Data: 2000-07-13 17:12:35
Temat: Re: Rozstanie a samopoczucie.
Od: "Diana" <a...@a...net>
Pokaż wszystkie nagłówki
Użytkownik Moncia <m...@h...com> w wiadomości do grup
dyskusyjnych napisał:8kkjkt$212$...@z...man.szczecin.pl...
>
> Diana napisał(a) w wiadomości:
>
> >OK, rozumiem. Z tym, że nie zmienia to faktu, iż na podstawie
chaotycznych
> >listów nie należy wydawać autorytatywnych opinii,
>
> A niby dlaczego nie nalezy wydawac opinii?
Napisałam - AUTORYTATYWNYCH opinii. I nakazuje to chociażby przyzwoitość,
gdy nie mamy w jakiejś sprawie dostatecznych informacji.
> Diano, Tobie potrzebne byly uscislenia, mi nie. Dla mnie te zachowania sa
> dzwonkiem, sygnalem alarmowym informujacym, ze taka osoba nie powinna byc
w
> moim zyciu. Jesli Ty masz inne doswiadczenia, lepsze, zachowalas wiare w
> ludzi bez wzgledu na krzywde, ktora wyrzadzaja najblizszym,
Jaką krzywdę? Znasz tylko jeden mały fragment ich życia, to co napisał
Krzysztof, przedstawiony niepełnie, chaotycznie i bardzo emocjonalnie.
Wszystko to jest może usprawiedliwione, ale nie zmienia to faktu, że aby
wydawać opinie, należy się lepiej zapoznać z problemem. Czyżbyś była tak
wszechwiedząca, że wystarczą Ci fragmentaryczne informacje, by rozpoznać
sytuację i od razu znać odpowiedzi?
> Jednak by Tobie przyblizyc moj poglad - sprobuj
> wziac zone Krzysztofa pod swoj dach, dawaj jej na kosmetyki i ciuchy,
> spelniaj wszelkie fanaberie, a jezeli zacznie dasac sie na to, ze nie ma
Cie
> przy niej (bo musisz wyrabiac trzy etaty by zaspokoic jej zachcianki) -
nie
> dziw sie, ze bedziesz miala dosyc.
A skąd ta niezbita pewność, że tak dokładnie sytuacja wyglądała? Przez Twój
ton, w jakim się wyrażasz o żonie Krzysztofa przebija jakaś złośliwość,
niemalże jadowitość. Czy to tylko w tym konkretnym przypadku czy ogólnie nie
lubisz kobiet? ;)
> Gdzies dalej w swym poscie zarzucilas
> (moze tylko zasugerowalas) Krzysztofowi, ze jest pracocholikiem.
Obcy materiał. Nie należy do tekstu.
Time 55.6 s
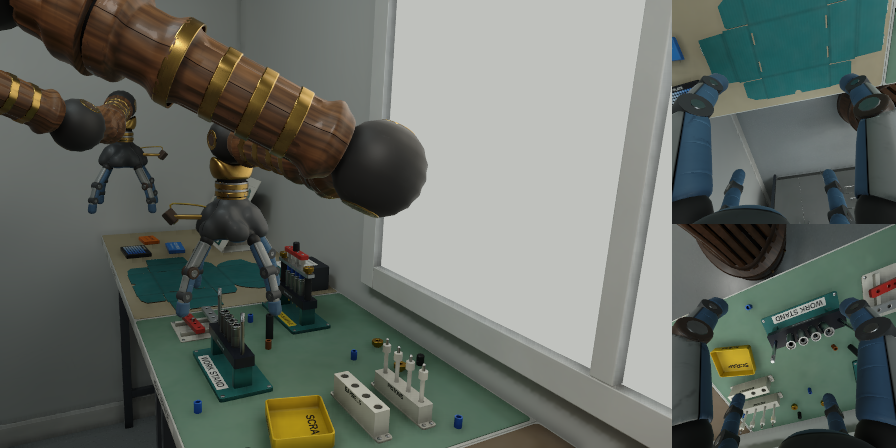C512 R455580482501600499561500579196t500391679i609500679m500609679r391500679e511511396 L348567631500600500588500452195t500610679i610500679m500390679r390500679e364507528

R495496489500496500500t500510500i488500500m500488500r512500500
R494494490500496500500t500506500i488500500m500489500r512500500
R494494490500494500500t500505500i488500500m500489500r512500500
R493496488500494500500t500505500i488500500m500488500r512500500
A kim ma
> niby byc, skoro kochal zonke i chcial (no i musial, skoro ona nie
pracowala)
> zapewniac jej byt? Troche widze w tym sprzecznosci.
Niczego nie zarzucałam Krzysztofowi, a jedynie zasugerowałam, żeby przyjrzał
się także sobie i swojemu podejściu do pracy. Zasugerowałam także dużo
innych spraw, które należałoby rozważyć, żeby rzeczywiście stwierdzić z całą
pewnością, czy to żona jest tak bezsprzecznie winna, czy też może Krzysztof
też się do tego przyczynił. Skąd wiesz, jakie były ich układy i ustalenia?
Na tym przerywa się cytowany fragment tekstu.